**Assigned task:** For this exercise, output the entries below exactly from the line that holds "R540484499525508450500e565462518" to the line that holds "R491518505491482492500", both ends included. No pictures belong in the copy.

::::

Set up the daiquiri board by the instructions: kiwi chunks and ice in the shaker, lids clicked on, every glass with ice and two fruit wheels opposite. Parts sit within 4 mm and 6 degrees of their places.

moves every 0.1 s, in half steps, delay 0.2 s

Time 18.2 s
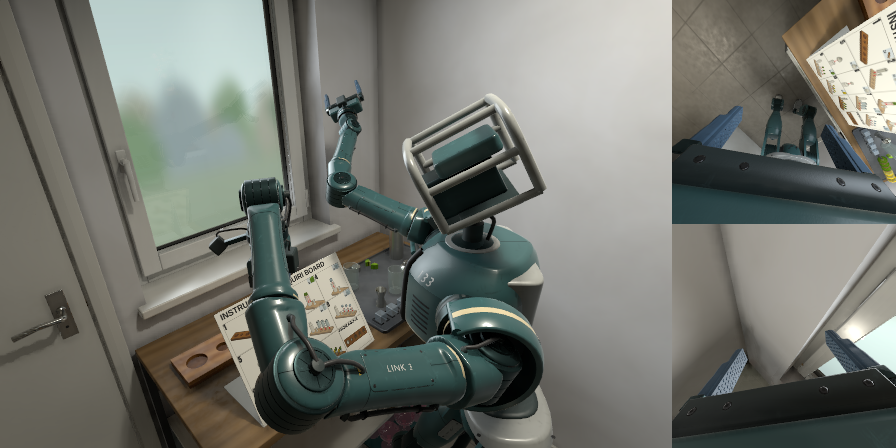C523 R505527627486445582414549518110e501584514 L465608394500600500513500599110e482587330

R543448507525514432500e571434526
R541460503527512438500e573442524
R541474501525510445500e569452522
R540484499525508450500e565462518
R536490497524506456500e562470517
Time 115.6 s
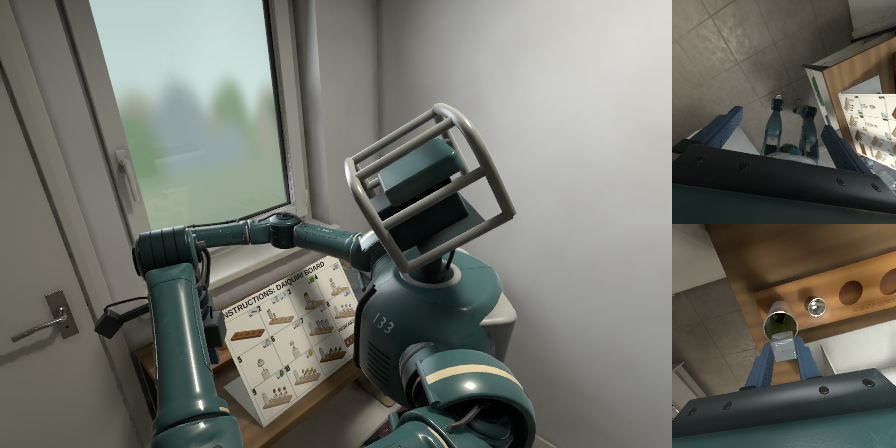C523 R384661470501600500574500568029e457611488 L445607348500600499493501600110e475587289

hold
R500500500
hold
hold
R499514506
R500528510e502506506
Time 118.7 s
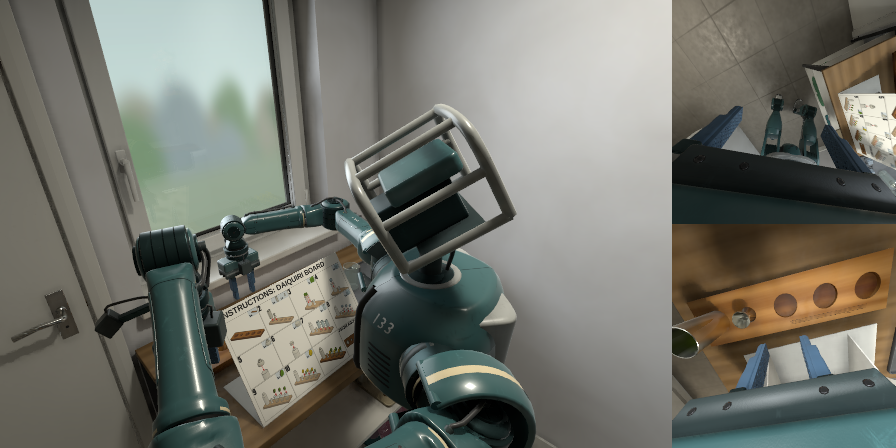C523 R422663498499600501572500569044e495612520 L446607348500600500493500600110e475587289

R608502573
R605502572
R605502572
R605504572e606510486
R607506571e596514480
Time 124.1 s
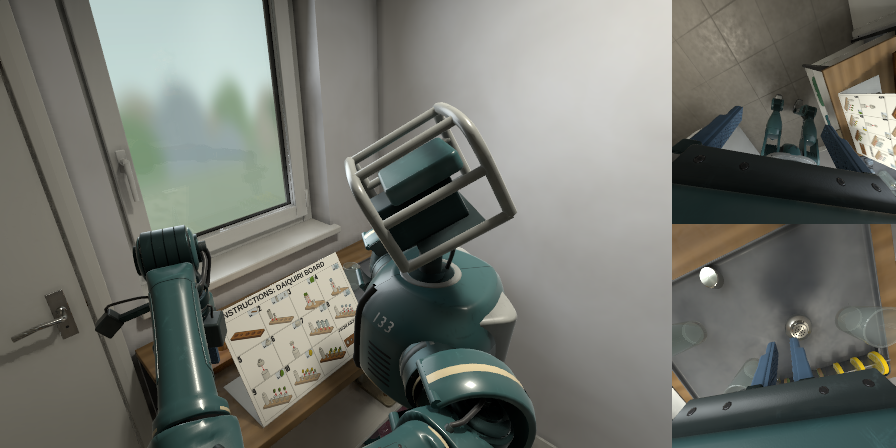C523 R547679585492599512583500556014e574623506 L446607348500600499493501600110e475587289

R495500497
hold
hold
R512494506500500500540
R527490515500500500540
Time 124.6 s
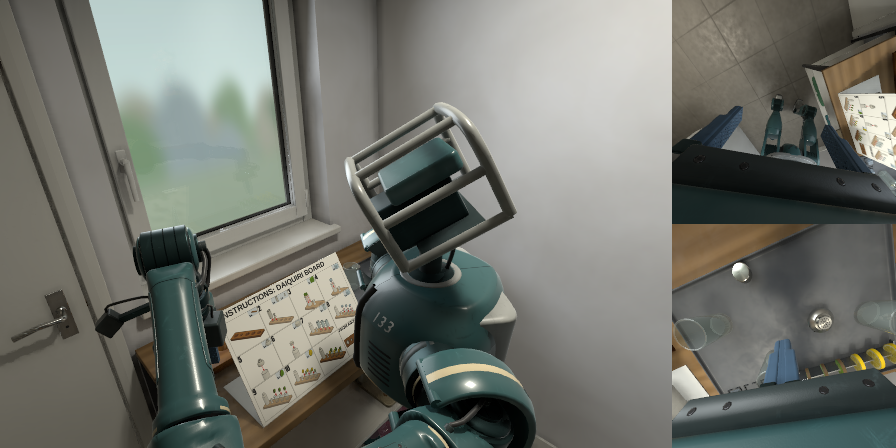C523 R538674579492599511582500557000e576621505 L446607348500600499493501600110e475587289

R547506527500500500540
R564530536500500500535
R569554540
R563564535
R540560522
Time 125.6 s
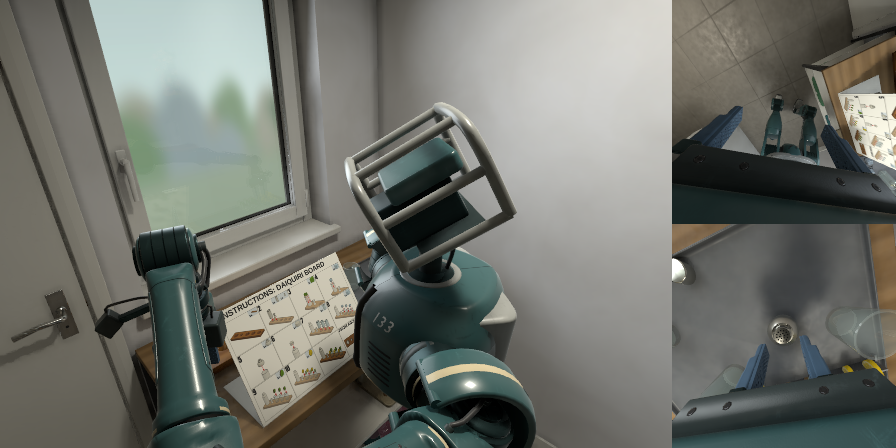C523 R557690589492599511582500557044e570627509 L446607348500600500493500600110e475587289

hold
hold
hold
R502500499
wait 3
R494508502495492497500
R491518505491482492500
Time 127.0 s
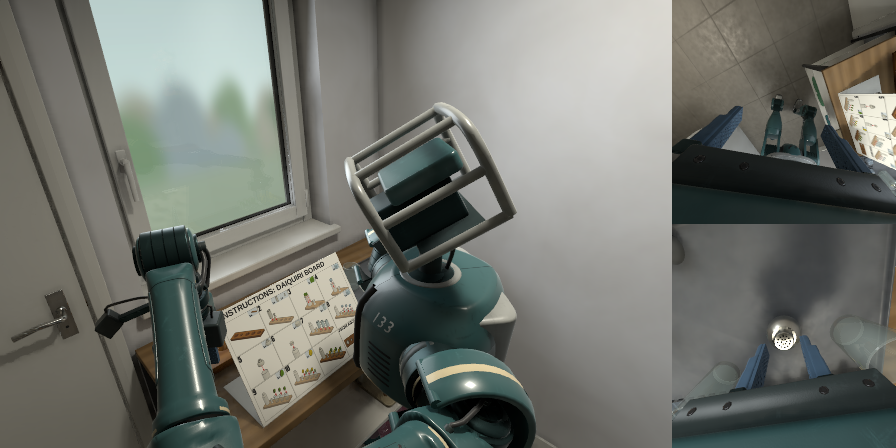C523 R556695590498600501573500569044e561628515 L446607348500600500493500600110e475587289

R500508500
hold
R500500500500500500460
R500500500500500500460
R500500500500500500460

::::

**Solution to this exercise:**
R540484499525508450500e565462518
R536490497524506456500e562470517
Time 115.6 s
C523 R384661470501600500574500568029e457611488 L445607348500600499493501600110e475587289

hold
R500500500
hold
hold
R499514506
R500528510e502506506
Time 118.7 s
C523 R422663498499600501572500569044e495612520 L446607348500600500493500600110e475587289

R608502573
R605502572
R605502572
R605504572e606510486
R607506571e596514480
Time 124.1 s
C523 R547679585492599512583500556014e574623506 L446607348500600499493501600110e475587289

R495500497
hold
hold
R512494506500500500540
R527490515500500500540
Time 124.6 s
C523 R538674579492599511582500557000e576621505 L446607348500600499493501600110e475587289

R547506527500500500540
R564530536500500500535
R569554540
R563564535
R540560522
Time 125.6 s
C523 R557690589492599511582500557044e570627509 L446607348500600500493500600110e475587289

hold
hold
hold
R502500499
wait 3
R494508502495492497500
R491518505491482492500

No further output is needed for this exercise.